Automatisation des terminaux : l’approche allemande a porté ses fruits

L’automatisation des terminaux en Europe progresse doucement. En Allemagne, Espagne ou aux Pays-Bas des terminaux entrent dans l’ère du terminal automatisé. En Allemagne l’organisation des opérateurs privés de terminaux, ZDS, nous explique l’approche qu’ils ont adopté pour automatiser des opérations.

Le monde portuaire n’échappe pas à l’évolution technologique. L’automatisation des terminaux devient un sujet posé sur la table des négociations entre partenaires sociaux. Aux États-Unis, ce sujet a fait débat au mois de juillet. APMT a souhaité imposer cette évolution dans son terminal de Los Angeles. Le groupe danois a argué de ce que cette évolution était prévue dans le contrat signé avec les partenaires sociaux en 2015. Après des manifestations et des blocages, APM Terminals a finalement pu engager le processus.
En Europe, le mouvement vers une plus grande automatisation des terminaux a commencé. En Europe du nord, en Allemagne et aux Pays-Bas mais aussi dans le sud, et notamment à Barcelone, l’automatisation prend différentes formes.
Pour Daniel Hosseus, délégué général de la ZDS, Zentralverband der deutschen Seehafenbetriebe e. V, organisation patronale allemande des opérateurs privés de terminaux, l’automatisation ne se fait pas à marche forcée. « Nos adhérents ont fait le choix d’une automatisation raisonnée. Des terminaux sont entièrement automatisés, comme celui de Hansaport quand d’autres, à l’image du Container Terminal Altenwerder, ne le sont que partiellement. » Ce choix dépend de nombreux facteurs continue le délégué général de la ZDS. « Le degré d’automatisation dépend du type des opérations, des spécificités locales, de la technologie disponible, de la performance recherchée, des coûts de structure et de l’aptitude des sociétés à passer à cette évolution technologique et de leurs employés. »

Daniel Hosseus, délégué général de la ZDS: “Le syndicat Ver.di a montré une véritable volonté de coopérer avec nous sur les projets d’automatisation.“. ©ZDS

L’aspect social représente une large part dans la décision de passer à l’automatisation des terminaux.

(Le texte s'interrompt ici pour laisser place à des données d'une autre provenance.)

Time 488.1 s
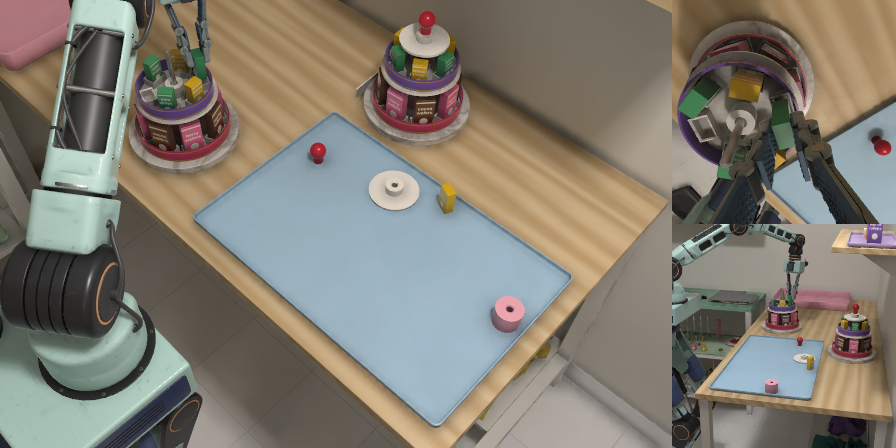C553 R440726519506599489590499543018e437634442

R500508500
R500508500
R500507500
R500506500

Comme indiqué plus haut, aux États-Unis, le passage d’un travail manuel à des tâches automatisées a été inscrit dans le contrat entre les partenaires sociaux qui régit les relations sociales pendant six ans. En Allemagne, ZDS, organisation patronale, est chargée des négociations avec les différents syndicats de la manutention. « ZDS et le syndicat Ver.di sont les partenaires sociaux principaux de la manutention portuaire. Nos relations se réalisent dans de bonnes conditions. Ver.di a montré une véritable volonté de coopérer avec nous sur les projets d’automatisation. Nous avons pu discuter de cet aspect. » Le syndicat allemand se montre en effet favorable globalement à ce passage. « Digital muss sozial », indique le slogan de Ver.di, ce qui signifie que la digitalisation et l’automatisation des terminaux ont des atouts si ces projets ont des effets positifs en matière sociale. Pour le responsable de la ZDS, derrière ces paroles les syndicalistes cherchent avant tout à assurer la sécurité de leurs emplois, le maintien des salaires, des conditions de travail sûre, des horaires de travail adaptés et de la formation continue.
Le processus visant à automatiser les terminaux amène une modification des tâches des dockers. « Nous avons désormais besoin d’emplois nouveaux sur les docks. Il va de soi que nous avons besoin de nouvelles compétences pour répondre à nos nouveaux besoins. Nous menons des actions de formation continue des ouvriers dockers pour que leurs connaissances soient régulièrement mises à jour », assure Daniel Hosseus.
Outre cet aspect social, l’automatisation des terminaux signifie pour l’opérateur du terminal d’investir dans de nouveaux matériels. Cela passe par des systèmes informatiques, des portiques, des cavaliers ou encore des engins pour transporter les marchandises d’un point à l’autre du terminal. « Cela peut même aller jusqu’à disposer de nouveaux locaux pour accueillir des personnels dont la tâche ne sera plus forcément sur les quais. »
Enfin, parler d’un processus d’automatisation ne se limite pas aux opérations pour les conteneurs. Si ce type de terminal est aujourd’hui en pointe sur cette évolution, en Allemagne, des terminaux comme celui de Hansaport à Hambourg, qui traite des minerais et du charbon, a automatisé une partie de ses opérations de quai.